HBase has a native export/import feature which is actually two MR jobs. These jobs are located in the HBase codebase (contained in hbase-0.xx.x.jar under Import and Export), and so, as a normal MR job, you simple need to configure the Hadoop classpath to be aware of the jars that these MR jobs need, and then run them.
The easiest way to alter Hadoop’s classpath is to configure hadoop-env.sh. By default, hadoop-env.sh has a commented-out line near the top, that looks like:
# Extra Java CLASSPATH elements. Optional.
#export HADOOP_CLASSPATH=
Using this information, I updated hadoop-env.sh to:
export HBASE_HOME=/path/to/apache-hbase export HADOOP_CLASSPATH=$HBASE_HOME/hbase-0.20.3.jar:$HBASE_HOME:$HBASE_HOME/lib/zookeeper-3.2.2.jar:$HBASE_HOME/conf
Note: once you update hadoop-env.sh, you will need to restart tasktracker and jobtracker, which is most easily done by running stop-mapred.sh then start-mapred.sh located in /path/to/apache-hadoop/bin.

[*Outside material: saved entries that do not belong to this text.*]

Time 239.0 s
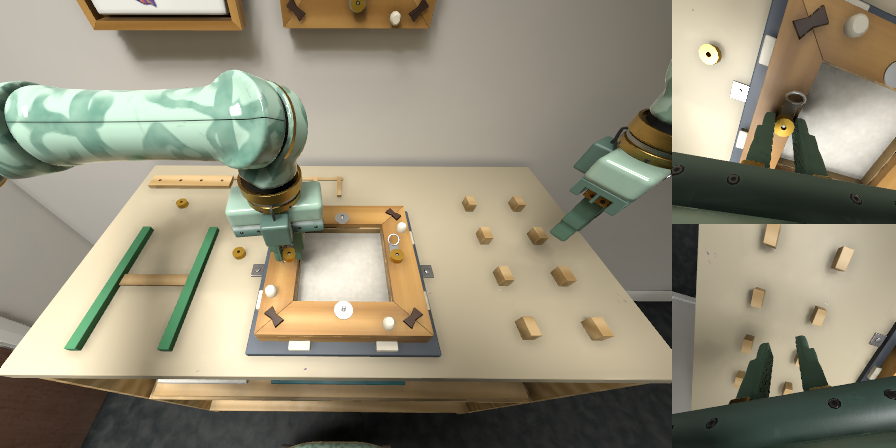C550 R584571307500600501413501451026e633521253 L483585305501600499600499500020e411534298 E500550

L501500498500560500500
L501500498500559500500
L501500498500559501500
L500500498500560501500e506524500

Note: don’t try to set HBASE_HOME or HADOOP_CLASSPATH in your local terminal profile if this is the first time trying this–stick to configuring them in hadoop-env.sh. The reason is that hadoop runs jobs by creating an SSH terminal, and depending on your system’s settings, your local terminal settings may or may not take effect in this hadoop-created SSH terminal.
Ok, now you are ready to export your table. To see all of the export options, you can run:
bin/hadoop jar /path/to/hbase-0.20.3.jar export
Usage: Export <tablename> <outputdir> [<versions> [<starttime> [<endtime>]]]
To export the current version of the entire table, just supply tablename and outputdir. Note that outputdir will actually export to HDFS, not your local filesystem. In my case, the hbase cluster that I was exporting the table from had no direct IP access to my destination hbase cluster, so I had to get the files out of hdfs and into a local directory so that I could move them manually.
So, let’s export:
bin/hadoop jar /path/to/hbase-0.20.3.jar export your_table /export/your_table
Our hbase table is in HDFS under /export/your_table. Let’s get the entire table into your local filesystem (hopefully your hbase table isn’t huge!), by running:
bin/hadoop -copyToLocal /export/your_table /somewhere/local
I then scp -r /somewhere/local to my local dev station (where my other hbase ‘cluster’ is). With the file on my dev system after the copy, we need to get the file back into HDFS, and then run the import MR job.
Copy from your system’s harddrive to HDFS:
bin/hadoop -copyFromLocal /somewhere/local /import/your_table
bin/hadoop jar /path/to/hbase-0.20.3.jar import your_table /import/your_table
Note: If you were copying large amounts of data between clusters, SCP copying probably isn’t a real good solution. Hadoop has a feature called distcp, which can be used to leverage the power of the two clusters to copy large amounts of data. You can read more about that here.
Finally, I want to give a huge amount of thanks to jdcryans, who literally bootstrapped me through the entire process. Without him and his constant help in IRC, I don’t know what I’d do (and many others, I’m sure).